Partamos das brochuras e dos suportes mediáticos que promovem os empreendimentos imobiliários eivados de “contemporaneidade” e “sofisticação”. Partamos do Tróia Resort:
"Na Área de Praia foi projectado um caleidoscópio de sensações doces e
reconfortantes como são os raios de sol que aquecem a irresistível Península de
Tróia. Junto ao fino e extenso areal o Troiaresort reinventou uma nova forma de viver a vida. Reuniu alguns dos mais audaciosos gabinetes de arquitectura que por sua vez
projectaram moradias contemporâneas que lançam um olhar intenso sobre a praia e o
mar. Traços de modernidade que convivem lado a lado com a natureza no seu melhor."
"Os benefícios de um moderno resort, perfeitamente inserido numa paisagem de excepção, tornam o Troiaresort num local singular quer pelo conceito quer pela classe."
"Situados na parte ocidental da Área Central do Troiaresort, os Apartamentos Turísticos da Praia são a antecâmara do paraíso. O acesso ao dourado areal faz-se de forma privilegiada através de um caminho de descontracção e bem-estar. Veja e seja visto numa atmosfera de exclusividade."

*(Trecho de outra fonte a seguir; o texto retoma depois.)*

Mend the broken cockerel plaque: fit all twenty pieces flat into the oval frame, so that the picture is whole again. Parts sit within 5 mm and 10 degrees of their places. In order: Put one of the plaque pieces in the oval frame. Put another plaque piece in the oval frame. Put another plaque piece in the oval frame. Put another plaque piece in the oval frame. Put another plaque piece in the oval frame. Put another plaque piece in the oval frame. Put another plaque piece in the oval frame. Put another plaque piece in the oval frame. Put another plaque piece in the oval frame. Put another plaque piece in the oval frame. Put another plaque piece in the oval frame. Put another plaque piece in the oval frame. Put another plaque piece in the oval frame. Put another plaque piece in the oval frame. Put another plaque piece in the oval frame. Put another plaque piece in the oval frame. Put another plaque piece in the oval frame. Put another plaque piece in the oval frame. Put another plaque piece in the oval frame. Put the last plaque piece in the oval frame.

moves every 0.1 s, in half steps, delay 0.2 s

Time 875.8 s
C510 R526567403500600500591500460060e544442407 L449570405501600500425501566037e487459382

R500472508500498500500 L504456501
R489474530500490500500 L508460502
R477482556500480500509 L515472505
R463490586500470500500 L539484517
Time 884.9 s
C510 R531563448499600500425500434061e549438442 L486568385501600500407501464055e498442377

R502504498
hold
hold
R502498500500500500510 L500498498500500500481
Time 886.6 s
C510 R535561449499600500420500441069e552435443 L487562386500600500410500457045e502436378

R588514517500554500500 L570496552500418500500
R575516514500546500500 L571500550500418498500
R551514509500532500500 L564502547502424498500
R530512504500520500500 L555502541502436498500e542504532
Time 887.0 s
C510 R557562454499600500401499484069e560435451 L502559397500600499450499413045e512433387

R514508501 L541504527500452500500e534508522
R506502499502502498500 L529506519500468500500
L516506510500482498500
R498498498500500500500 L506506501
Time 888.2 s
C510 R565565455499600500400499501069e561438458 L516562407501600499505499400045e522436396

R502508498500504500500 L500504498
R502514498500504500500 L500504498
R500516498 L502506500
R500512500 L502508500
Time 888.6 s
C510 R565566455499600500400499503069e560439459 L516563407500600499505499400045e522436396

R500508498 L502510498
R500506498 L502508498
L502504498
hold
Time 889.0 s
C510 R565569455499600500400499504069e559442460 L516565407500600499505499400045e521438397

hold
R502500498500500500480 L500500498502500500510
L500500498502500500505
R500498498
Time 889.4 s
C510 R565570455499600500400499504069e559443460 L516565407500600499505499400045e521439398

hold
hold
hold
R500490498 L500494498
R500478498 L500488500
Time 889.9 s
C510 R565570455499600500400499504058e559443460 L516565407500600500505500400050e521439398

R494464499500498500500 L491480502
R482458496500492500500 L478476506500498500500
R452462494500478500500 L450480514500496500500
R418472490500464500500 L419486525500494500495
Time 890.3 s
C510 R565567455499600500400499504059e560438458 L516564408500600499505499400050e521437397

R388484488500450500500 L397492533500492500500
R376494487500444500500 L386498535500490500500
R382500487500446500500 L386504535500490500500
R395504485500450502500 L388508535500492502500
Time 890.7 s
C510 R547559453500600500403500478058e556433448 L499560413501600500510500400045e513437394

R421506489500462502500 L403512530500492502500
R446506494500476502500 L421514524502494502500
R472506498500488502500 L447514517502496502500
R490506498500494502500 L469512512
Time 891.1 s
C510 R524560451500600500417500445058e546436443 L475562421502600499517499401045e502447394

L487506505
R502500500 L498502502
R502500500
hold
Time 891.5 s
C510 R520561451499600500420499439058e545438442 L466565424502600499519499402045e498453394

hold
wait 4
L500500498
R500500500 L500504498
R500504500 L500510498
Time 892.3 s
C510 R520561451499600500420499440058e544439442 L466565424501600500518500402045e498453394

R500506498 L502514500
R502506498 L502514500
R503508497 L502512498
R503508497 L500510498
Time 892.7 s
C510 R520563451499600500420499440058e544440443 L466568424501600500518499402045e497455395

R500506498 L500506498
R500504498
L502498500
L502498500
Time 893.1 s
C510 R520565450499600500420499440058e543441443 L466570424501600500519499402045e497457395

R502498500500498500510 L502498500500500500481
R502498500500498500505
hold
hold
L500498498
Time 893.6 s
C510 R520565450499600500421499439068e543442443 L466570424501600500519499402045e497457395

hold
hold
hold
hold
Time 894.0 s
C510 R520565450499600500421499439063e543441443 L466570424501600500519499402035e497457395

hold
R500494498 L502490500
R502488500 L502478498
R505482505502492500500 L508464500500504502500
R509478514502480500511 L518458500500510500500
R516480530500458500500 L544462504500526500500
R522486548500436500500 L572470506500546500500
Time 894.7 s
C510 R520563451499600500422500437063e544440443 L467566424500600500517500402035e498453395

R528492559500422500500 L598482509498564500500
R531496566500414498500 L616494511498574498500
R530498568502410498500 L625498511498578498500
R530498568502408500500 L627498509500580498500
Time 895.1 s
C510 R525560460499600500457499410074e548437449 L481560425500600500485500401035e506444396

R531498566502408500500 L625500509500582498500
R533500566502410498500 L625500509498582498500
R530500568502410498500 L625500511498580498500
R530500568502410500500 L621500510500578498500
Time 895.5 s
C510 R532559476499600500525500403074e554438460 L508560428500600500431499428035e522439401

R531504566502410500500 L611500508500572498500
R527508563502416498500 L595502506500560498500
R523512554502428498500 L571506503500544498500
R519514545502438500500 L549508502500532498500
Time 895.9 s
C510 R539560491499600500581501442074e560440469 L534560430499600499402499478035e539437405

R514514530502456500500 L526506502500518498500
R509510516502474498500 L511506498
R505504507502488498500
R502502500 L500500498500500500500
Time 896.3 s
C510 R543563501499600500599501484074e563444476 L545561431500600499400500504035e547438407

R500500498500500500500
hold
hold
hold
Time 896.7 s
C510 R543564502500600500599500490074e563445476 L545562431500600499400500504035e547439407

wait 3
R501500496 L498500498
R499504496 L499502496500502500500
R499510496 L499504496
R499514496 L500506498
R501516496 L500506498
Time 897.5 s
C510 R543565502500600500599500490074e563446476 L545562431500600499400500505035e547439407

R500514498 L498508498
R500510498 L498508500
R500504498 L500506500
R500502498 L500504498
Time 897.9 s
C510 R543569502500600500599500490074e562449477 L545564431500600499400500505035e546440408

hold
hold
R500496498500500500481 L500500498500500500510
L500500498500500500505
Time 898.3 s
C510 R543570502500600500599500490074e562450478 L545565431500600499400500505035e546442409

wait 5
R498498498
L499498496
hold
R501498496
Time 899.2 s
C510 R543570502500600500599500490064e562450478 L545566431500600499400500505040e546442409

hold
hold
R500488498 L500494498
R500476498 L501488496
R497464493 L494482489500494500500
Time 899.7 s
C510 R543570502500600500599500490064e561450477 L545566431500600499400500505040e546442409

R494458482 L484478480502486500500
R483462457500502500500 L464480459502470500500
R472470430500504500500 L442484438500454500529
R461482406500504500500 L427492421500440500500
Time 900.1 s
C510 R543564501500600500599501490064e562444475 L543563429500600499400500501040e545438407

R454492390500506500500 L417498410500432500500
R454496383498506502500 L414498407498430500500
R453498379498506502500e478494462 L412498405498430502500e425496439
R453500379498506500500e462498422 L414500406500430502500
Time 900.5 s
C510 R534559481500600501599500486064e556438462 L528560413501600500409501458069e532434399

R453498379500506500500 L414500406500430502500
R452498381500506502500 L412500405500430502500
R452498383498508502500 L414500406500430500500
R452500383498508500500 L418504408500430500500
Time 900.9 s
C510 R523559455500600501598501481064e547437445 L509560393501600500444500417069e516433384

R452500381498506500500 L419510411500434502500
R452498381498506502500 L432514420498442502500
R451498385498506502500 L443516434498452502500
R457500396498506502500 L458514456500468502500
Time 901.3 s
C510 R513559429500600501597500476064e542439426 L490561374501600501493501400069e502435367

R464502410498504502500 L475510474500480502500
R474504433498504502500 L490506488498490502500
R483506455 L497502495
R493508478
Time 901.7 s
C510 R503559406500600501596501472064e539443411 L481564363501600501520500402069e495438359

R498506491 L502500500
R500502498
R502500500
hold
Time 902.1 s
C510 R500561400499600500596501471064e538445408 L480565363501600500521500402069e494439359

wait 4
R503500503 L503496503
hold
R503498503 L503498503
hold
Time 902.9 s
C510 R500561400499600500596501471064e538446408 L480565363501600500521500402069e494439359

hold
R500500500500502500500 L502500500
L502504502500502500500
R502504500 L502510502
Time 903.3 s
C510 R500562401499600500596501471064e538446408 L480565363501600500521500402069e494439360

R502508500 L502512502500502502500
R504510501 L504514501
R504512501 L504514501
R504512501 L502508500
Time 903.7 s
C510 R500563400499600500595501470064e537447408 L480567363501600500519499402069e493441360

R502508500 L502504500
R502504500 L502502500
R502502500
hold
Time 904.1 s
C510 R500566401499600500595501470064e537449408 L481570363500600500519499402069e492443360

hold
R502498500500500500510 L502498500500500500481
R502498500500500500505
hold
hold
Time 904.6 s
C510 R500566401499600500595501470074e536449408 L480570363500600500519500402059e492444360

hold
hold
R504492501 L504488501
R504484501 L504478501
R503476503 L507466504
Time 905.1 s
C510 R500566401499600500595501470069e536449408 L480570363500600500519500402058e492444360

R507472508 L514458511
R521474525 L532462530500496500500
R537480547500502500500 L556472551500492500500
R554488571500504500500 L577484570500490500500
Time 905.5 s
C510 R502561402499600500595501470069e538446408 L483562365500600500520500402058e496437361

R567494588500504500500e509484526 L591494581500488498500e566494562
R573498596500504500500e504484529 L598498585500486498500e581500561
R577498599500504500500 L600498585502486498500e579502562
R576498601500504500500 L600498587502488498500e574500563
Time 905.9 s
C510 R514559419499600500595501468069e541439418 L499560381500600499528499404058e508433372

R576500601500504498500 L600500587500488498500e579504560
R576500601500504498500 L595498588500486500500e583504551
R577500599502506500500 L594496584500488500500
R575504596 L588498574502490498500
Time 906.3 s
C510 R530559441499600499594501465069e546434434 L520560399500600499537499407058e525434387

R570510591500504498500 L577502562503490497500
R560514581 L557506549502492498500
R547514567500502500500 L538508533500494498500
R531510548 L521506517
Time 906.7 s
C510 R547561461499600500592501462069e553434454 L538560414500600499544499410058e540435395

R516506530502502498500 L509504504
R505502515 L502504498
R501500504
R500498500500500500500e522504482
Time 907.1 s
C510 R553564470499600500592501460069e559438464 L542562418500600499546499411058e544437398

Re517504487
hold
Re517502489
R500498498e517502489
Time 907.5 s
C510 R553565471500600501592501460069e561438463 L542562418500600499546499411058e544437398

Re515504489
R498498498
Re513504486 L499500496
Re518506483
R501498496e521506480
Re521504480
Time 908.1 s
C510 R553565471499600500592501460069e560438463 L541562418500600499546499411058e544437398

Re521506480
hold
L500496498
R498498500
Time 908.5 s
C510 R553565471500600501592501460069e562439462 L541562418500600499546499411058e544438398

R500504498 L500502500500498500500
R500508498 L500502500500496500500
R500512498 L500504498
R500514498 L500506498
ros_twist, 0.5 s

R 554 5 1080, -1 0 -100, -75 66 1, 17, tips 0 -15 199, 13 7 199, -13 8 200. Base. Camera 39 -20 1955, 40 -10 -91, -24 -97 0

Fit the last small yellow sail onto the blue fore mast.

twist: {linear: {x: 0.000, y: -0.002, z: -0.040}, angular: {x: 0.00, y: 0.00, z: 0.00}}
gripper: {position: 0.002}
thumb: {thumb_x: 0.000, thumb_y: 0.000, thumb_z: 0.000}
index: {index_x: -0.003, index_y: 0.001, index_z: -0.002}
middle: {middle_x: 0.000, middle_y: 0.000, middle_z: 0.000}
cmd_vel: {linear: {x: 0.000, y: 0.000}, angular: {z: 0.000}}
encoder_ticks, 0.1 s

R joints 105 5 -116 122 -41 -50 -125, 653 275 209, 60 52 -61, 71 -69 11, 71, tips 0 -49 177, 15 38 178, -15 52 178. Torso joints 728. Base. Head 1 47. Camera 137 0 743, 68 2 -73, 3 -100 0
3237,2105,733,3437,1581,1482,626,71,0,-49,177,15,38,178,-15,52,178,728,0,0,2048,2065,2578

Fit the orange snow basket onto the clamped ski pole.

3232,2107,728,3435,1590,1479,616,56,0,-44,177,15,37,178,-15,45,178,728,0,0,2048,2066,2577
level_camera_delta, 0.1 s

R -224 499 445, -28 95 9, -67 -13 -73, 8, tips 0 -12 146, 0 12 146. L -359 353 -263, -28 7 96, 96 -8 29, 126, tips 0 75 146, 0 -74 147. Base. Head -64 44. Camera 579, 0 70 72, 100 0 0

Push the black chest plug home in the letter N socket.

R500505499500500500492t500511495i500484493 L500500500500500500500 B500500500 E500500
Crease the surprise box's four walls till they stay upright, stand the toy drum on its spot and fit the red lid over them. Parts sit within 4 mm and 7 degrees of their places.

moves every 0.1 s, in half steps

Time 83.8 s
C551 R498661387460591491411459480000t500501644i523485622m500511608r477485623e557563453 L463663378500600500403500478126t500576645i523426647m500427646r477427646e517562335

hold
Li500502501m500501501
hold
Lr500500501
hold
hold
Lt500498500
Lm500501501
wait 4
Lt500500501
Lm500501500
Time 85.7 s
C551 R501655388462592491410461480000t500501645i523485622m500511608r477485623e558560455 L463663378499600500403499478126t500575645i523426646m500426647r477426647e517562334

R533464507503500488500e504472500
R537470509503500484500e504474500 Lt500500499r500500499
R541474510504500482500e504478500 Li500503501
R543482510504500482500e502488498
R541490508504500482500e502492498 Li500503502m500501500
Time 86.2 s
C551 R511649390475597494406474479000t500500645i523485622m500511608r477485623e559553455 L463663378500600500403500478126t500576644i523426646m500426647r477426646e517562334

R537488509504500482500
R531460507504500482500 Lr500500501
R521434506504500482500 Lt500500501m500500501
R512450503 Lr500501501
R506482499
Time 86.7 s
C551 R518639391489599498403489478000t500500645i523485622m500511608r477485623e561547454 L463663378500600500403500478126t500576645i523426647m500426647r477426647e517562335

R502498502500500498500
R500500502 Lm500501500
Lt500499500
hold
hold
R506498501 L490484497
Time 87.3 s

Nada aqui é vida, ou arquitectura, se se quiser, mas tudo um pouco ruína.
Da frágil península onde os bulldozers inegociáveis atacam restará um “paraíso” fabricado e insensato, ou PIN, como lhe chama o Dr. Pinho; a já costumeira velhaca confusão entre espaço público e interesse público com a propriedade privada e interesses impenetráveis; o ressentimento enclausurado em condomínios de acesso restrito e revestido a glamour e plástico; o medo, arcaico leitmotiv demasiado humano, dissimulado em modernidade equivocada; um país, uma cultura, que se desorienta num aparente cosmopolitismo que não será mais que um provinciano desejo de ser “como os outros”.
A tudo isto a política recuou e a arquitectura demitiu-se.
Ou é isto ou é a ganância sem freios.